Despite growing plenty of grass and only ever missing two fertiliser applications, Sheldon and Nicola still had trouble building phosphate levels in the soil and questioned whether their fertiliser programme was running as efficiently as it could be. The Martins’ property is a Meat and Wool survey farm and, through this connection, the facilitator told Sheldon and Nicola all the best-performing farms on his books were using Hatuma Dicalcic Phosphate®. They didn’t need to go far to see it for themselves – they had long admired a neighbouring block for its appearance and stock condition and after a discussion with the owner they discovered he’d been applying Hatuma Dicalcic Phosphate® for some time. After listening to other users, eight years ago Sheldon and Nicola decided to try it for themselves. They gave it an initial four-year trial period at 400kg/ha on hills but have since decreased the rate to 300kg/ha on the hills and 400kg/ha on the flats.

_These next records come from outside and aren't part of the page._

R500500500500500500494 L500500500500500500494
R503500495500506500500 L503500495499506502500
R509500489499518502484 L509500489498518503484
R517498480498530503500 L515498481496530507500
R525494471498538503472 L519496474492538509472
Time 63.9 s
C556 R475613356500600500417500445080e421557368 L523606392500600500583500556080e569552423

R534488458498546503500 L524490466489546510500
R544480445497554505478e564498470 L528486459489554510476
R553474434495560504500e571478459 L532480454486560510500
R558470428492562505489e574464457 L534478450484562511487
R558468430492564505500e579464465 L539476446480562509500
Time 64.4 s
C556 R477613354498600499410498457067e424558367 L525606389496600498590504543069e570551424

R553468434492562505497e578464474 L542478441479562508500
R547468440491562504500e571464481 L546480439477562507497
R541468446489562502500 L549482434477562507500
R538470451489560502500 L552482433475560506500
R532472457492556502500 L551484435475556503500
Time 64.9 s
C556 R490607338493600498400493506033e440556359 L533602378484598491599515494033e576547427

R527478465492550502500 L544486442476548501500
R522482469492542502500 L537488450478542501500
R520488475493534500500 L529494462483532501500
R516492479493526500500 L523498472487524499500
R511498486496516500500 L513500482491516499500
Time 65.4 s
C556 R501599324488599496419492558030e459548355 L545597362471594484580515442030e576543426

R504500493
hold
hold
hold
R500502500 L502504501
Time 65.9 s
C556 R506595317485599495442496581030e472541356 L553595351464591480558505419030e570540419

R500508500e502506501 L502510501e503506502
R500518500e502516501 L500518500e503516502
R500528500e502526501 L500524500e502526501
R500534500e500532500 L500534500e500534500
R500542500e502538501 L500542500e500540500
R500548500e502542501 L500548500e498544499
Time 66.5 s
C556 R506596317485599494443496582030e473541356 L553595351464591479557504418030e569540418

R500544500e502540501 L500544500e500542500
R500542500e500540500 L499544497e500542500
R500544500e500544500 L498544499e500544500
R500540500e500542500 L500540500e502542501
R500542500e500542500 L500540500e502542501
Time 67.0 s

“The biggest change has been how evenly the place is grazed,” says Sheldon. “It might not seem like we’re growing as much but, at the same time, there isn’t the surplus rank grass as there was before because the stock eat everything. Over the winter we graze the grass right down and the stock always look content.” It’s not uncommon for the property to experience a dressing of snow up to five times a year, so Sheldon and Nicola are accustomed to nothing growing for two months of the year. The rough tucker left from the sheep used to satisfy the cattle but, now that the pasture’s become more palatable, this has become a thing of the past. “We still get a bit of rough grass but we don’t have to force the stock to clean it up any more,” Sheldon says. “This means the smaller paddocks created from a previous subdivision don’t need to be there now. We just leave the gates open 90% of the time so the ewes can spread out. The cows used to do most of the grazing in the winter but now the sheep eat everywhere. As a precaution, we grow about 40ha of supplements and 20ha of winter crops to help carry the 110 breeding cows, 105 weaners and 75 two-year-old cattle through the winter.”

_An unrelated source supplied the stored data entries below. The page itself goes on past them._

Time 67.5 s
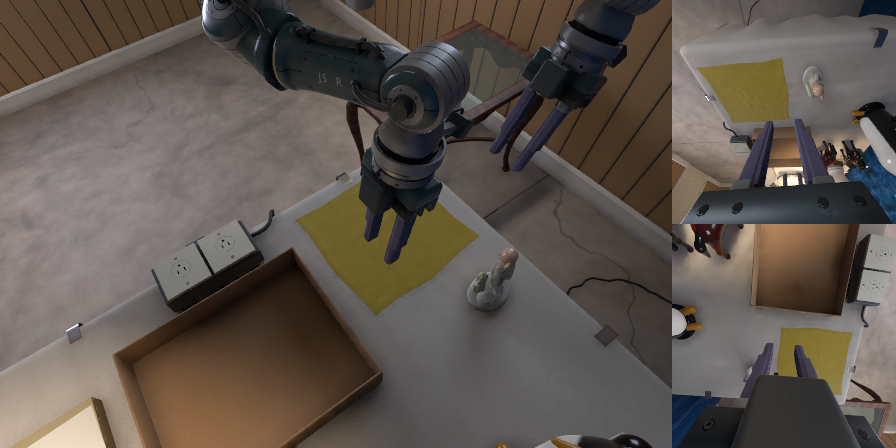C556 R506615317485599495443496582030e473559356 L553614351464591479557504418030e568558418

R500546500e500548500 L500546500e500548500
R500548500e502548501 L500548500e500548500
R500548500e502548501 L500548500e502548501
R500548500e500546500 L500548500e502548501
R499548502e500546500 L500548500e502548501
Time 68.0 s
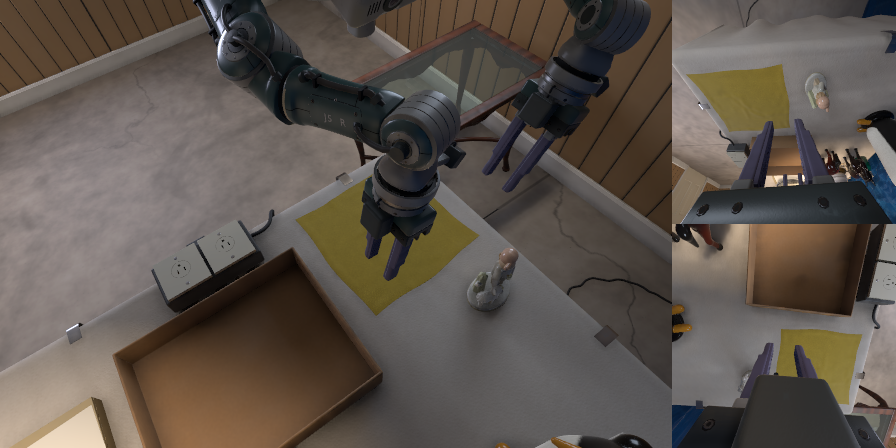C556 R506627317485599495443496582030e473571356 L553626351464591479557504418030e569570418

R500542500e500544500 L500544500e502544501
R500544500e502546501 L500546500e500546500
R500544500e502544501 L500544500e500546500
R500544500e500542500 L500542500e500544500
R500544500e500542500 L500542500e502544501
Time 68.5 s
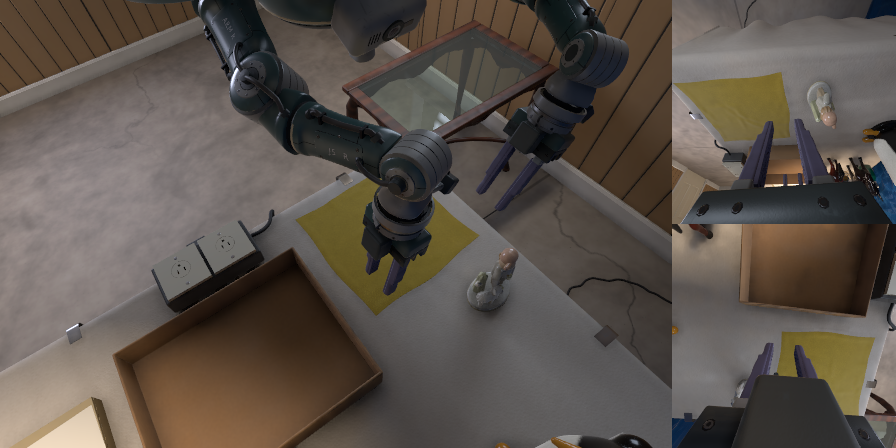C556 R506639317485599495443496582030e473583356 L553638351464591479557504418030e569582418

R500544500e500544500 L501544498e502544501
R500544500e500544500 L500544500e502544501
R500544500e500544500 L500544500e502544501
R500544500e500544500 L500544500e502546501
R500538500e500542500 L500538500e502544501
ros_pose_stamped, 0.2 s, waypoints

“We used to rotate the ewes a lot and try to get the grass in front of them, but now we can set stock. They’re easier to handle and happier now and that helps with our time management. Clover growth has improved all over the farm. We used to use a little bit of urea on the flats but the only high-analysis fertiliser we use now is limited to the crops. The regrowth is good; it might not look like much from a distance, but it’s a lot more dense than it used to be and is a better quality. After a drought, it bounces back very quickly.”

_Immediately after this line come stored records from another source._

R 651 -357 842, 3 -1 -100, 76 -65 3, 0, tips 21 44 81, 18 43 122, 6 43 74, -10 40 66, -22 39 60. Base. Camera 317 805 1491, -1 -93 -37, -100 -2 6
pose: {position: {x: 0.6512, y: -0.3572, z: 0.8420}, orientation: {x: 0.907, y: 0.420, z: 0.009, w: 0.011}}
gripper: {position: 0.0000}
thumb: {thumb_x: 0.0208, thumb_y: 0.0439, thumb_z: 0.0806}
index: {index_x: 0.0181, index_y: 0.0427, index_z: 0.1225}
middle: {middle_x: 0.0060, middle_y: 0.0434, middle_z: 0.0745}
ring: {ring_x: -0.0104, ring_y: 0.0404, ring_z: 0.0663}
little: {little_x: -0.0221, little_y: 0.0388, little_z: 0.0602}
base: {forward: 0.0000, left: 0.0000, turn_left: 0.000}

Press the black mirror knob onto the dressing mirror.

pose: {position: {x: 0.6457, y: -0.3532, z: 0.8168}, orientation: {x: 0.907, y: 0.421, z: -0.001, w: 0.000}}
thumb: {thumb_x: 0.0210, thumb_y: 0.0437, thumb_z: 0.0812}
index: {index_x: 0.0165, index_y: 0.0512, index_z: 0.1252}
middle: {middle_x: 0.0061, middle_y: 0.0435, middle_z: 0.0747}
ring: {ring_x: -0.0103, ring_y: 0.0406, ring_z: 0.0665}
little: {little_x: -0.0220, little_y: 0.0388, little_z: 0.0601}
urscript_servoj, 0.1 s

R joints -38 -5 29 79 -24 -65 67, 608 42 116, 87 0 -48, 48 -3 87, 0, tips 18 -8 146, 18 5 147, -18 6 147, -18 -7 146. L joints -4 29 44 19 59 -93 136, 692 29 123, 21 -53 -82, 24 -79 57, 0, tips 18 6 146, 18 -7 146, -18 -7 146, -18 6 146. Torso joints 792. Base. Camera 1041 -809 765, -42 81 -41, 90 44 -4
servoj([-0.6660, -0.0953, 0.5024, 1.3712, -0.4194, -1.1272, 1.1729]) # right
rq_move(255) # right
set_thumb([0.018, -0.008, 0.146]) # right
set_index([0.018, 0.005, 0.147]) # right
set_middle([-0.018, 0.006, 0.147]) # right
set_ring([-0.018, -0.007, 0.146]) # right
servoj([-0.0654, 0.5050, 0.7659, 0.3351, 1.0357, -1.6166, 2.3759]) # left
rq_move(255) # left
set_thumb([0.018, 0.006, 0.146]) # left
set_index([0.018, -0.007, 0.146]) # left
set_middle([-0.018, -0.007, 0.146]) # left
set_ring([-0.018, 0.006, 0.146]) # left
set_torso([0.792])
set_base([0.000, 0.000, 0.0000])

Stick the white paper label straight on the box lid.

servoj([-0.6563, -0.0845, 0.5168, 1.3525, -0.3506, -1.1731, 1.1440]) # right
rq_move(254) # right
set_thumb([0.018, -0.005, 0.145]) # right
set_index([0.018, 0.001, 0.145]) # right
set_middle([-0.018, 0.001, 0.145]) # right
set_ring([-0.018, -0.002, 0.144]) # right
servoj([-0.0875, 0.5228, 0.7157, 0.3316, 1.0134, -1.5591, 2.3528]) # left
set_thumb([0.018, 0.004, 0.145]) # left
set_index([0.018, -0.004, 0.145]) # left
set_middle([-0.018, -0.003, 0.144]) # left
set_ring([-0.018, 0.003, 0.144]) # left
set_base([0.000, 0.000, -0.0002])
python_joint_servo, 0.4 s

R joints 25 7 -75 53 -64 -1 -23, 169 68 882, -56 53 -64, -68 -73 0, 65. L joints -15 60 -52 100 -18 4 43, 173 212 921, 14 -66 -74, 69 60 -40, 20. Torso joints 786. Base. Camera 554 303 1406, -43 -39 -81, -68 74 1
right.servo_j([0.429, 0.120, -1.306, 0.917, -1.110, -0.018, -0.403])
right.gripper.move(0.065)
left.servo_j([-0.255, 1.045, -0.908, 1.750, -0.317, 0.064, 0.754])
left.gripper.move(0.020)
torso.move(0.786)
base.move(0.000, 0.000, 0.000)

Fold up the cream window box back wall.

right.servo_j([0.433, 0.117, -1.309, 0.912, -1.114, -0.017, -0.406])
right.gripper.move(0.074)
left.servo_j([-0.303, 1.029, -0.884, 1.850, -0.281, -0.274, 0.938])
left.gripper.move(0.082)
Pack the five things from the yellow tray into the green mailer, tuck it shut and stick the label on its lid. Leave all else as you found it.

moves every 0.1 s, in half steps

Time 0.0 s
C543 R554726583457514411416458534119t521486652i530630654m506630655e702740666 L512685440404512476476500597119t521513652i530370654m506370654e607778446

“Keeping it simple is sustainable rather than the ‘push push’ model some choose to go down. We feel that what we’re doing on the farm at present means we’re well on our way to future-proofing the farm and reaching that ideal. We’ve got options that help us. We don’t have to go all breeding, we can shift to crops if need be, but the systems we’ve got are being maintained, even under these adverse seasons.”

“There is a whole lot of little things that improve the big picture. We still do the basics with animal health but, overall, the stock have improved. They seem to do better and that shows in the 10su/ha we’re carrying, which is about optimum for this place. The grass staggers in the cows has disappeared, although we still feed some magnesium for peace of mind. The lamb weights are better and their condition is improving all the time. Our cattle are doing better too.” This year Sheldon and Nicola were down on stock numbers, but sold 1,000 lambs at weaning at an average of 16.5kg. The rest were finished at 39kg then sold to another farmer who grows them on. They sell their steers at 600kg the same way and cull the heifers at 18 months at 400kg.

“We’ve noticed a lot of others around the district have started using Hatuma Dicalcic Phosphate. The results we’re getting and the cost of the product speak for themselves. The customer service we get from Roger, our Hatuma Field Representative, is great. He’s familiar with the history of the place and knows how to get the best results from the product.”

“For this industry our country’s isolation is our biggest advantage but only if we manage it well. We have to go down a quality path and Hatuma Dicalcic Phosphate is the right product for that.”